Note that here, the type is set to 'local' directly so that id3.js will attempt to read from the local file-system using fs.

Example - File API (HTML5)

In your HTML:

<script src="id3.min.js"></script>

In your JavaScript:

document.querySelector('input[type="file"]').onchange = function(e) {
    id3(this.files[0], function(err, tags) {
        // tags now contains your ID3 tags
    });
}

Tags format

Tags are passed as an object of the following format:

{
    "artist": "Song artist",
    "title": "Song name",
    "album": "Song album",
    "year": "2013",
    "v1": {
        "title": "ID3v1 title",
        "artist": "ID3v1 artist",
        "album": "ID3v1 album",
        "year": "ID3v1 year",
        "comment": "ID3v1 comment",
        "track": "ID3v1 track (e.g. 02)",
        "version": 1.0
    },
    "v2": {
        "artist": "ID3v2 artist",
        "album": "ID3v2 album",
        "version": [4, 0]
    }
}

The artist, title, album and year properties will always exist, though they will default to null.
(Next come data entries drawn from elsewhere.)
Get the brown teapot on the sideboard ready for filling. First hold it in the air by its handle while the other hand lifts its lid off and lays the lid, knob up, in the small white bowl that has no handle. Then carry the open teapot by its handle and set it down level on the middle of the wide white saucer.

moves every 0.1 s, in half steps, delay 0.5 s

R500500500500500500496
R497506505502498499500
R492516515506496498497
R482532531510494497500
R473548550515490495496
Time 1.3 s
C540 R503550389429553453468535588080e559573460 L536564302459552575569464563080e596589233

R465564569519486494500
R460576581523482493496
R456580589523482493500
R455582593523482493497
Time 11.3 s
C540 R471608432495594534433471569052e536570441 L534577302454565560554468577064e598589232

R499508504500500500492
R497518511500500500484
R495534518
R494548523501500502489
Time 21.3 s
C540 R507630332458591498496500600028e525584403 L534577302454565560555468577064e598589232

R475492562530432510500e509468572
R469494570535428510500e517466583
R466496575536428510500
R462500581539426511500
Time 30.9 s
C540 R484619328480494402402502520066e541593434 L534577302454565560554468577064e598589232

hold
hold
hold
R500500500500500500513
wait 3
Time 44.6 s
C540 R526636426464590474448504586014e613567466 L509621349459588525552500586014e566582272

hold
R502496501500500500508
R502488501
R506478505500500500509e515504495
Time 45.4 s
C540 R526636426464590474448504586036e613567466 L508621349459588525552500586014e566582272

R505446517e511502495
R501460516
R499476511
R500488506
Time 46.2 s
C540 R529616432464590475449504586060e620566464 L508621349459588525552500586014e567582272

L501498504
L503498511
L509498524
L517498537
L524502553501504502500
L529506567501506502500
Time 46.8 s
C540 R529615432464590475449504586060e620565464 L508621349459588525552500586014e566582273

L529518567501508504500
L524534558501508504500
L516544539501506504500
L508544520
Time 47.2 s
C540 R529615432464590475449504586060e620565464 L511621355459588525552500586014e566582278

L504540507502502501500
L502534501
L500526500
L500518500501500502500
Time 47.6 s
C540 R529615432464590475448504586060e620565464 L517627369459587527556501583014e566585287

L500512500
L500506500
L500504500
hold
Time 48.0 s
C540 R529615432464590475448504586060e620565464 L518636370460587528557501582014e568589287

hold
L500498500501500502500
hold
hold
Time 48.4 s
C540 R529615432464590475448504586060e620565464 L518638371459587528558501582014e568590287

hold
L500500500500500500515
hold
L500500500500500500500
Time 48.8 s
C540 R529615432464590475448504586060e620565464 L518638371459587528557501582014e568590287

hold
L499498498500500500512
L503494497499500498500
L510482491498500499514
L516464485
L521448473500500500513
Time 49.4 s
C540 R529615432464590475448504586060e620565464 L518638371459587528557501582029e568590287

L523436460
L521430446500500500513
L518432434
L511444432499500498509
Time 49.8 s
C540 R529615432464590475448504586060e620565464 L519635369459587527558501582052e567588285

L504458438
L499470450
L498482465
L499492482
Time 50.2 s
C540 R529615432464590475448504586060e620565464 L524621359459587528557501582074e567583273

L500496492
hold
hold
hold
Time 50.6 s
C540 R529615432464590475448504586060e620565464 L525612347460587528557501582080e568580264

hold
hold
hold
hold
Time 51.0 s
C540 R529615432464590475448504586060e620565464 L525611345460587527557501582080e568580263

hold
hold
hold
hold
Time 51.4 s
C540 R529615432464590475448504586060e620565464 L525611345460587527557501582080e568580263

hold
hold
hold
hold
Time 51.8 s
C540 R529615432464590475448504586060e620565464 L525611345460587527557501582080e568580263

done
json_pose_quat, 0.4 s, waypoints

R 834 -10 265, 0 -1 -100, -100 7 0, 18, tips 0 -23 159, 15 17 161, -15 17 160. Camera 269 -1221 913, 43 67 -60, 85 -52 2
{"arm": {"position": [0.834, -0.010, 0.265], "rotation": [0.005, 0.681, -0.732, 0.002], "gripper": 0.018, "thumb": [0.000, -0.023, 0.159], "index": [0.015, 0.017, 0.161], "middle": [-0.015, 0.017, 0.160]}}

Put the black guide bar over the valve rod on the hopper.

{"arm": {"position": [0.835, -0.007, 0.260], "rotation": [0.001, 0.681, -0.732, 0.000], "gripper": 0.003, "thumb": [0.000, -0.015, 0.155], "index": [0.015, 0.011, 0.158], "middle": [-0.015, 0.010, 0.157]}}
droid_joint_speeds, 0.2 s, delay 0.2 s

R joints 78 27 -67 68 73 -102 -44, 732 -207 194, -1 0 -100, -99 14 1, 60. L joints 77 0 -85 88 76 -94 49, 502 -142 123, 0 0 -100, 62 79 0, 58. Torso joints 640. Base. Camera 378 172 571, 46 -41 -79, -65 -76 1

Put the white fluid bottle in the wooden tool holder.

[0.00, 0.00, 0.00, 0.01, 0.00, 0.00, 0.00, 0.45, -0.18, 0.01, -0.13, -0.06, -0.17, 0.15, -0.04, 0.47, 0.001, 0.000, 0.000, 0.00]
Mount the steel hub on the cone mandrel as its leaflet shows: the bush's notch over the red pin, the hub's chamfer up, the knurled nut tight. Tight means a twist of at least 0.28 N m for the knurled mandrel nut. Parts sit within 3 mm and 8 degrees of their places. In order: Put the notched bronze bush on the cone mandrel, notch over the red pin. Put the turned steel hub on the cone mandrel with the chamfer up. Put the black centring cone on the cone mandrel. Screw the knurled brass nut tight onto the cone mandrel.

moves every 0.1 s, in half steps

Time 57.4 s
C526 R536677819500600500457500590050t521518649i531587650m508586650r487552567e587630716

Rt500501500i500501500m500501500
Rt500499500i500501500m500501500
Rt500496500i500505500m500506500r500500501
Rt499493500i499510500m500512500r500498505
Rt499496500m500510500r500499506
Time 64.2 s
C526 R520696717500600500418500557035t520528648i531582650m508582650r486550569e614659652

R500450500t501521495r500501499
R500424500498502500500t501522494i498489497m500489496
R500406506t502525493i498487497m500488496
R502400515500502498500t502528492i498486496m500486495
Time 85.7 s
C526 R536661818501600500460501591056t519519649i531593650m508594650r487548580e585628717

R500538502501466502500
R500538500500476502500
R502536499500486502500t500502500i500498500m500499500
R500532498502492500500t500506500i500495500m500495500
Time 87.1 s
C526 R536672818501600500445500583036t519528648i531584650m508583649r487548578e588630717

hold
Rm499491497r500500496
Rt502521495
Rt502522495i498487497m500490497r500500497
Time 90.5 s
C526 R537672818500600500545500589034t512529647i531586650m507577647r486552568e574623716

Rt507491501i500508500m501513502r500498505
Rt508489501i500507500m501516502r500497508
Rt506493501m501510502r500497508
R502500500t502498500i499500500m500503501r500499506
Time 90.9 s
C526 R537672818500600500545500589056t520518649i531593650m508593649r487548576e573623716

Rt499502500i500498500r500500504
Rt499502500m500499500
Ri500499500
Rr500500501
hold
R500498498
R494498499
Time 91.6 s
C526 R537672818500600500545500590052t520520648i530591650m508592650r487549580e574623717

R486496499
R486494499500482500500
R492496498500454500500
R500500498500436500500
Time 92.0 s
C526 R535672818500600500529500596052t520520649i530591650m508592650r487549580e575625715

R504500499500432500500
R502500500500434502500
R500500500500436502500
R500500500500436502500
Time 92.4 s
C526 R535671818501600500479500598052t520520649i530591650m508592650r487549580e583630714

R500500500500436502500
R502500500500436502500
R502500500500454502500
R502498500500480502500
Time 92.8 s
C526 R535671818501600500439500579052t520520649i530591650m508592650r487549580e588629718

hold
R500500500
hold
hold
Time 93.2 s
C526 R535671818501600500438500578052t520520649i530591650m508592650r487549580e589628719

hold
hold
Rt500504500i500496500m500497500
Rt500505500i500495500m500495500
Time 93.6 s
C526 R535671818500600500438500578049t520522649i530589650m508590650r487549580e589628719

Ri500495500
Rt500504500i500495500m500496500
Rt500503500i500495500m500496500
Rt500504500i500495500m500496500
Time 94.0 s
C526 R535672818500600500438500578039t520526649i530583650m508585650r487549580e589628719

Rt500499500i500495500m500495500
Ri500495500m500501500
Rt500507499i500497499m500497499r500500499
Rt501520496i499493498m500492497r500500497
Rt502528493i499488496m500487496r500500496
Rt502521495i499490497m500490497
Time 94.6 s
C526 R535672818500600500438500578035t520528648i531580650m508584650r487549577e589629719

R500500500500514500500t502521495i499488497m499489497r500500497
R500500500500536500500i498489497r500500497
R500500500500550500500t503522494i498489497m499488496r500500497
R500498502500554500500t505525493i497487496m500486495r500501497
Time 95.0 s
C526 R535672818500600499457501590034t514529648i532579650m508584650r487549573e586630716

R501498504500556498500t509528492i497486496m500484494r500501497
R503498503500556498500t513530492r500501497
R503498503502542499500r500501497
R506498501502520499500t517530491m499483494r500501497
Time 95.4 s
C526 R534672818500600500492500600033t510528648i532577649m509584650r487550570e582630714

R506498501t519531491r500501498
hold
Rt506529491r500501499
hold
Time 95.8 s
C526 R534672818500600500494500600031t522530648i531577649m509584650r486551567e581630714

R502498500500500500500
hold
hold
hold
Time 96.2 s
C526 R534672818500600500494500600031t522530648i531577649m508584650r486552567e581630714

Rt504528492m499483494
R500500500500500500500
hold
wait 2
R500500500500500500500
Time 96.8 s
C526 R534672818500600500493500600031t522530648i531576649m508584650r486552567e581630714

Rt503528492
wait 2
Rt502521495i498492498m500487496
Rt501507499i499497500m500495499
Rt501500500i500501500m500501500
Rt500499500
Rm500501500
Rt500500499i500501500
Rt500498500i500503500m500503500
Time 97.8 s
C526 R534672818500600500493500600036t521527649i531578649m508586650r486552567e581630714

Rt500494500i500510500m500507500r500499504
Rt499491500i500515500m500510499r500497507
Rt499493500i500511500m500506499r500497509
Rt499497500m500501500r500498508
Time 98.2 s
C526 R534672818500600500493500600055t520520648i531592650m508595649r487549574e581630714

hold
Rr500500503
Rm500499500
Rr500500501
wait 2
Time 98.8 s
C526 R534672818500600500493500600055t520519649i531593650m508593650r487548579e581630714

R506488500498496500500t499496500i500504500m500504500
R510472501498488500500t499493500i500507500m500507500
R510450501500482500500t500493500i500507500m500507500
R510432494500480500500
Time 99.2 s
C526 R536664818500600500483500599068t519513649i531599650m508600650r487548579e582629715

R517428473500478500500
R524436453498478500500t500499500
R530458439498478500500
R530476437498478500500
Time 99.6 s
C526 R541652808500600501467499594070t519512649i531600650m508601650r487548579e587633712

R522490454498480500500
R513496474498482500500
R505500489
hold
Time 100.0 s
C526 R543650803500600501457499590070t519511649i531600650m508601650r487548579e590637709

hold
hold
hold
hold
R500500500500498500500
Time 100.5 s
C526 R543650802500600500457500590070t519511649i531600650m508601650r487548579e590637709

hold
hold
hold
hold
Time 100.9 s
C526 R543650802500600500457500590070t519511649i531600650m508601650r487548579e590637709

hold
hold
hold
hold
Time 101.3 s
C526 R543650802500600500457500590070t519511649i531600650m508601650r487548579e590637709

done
These particular fields are filled by both ID3v1 and ID3v2, the latter taking the priority.

The v2 object will contain a variable number of fields, depending on what is defined in the file, whereas the v1 object will always have the same fields (some of which may be null).

Images

On occasion, an MP3 may have an image embedded in the ID3v2 tag. If this is the case, it will be available through v2.image. This has a structure like so:

{
    "type": "cover-front",
    "mime": "image/jpeg",
    "description": null,
    "data": ArrayBuffer
}

As you can see, the data is provided as an ArrayBuffer. To access it, you may use a DataView or typed array such as Uint8Array.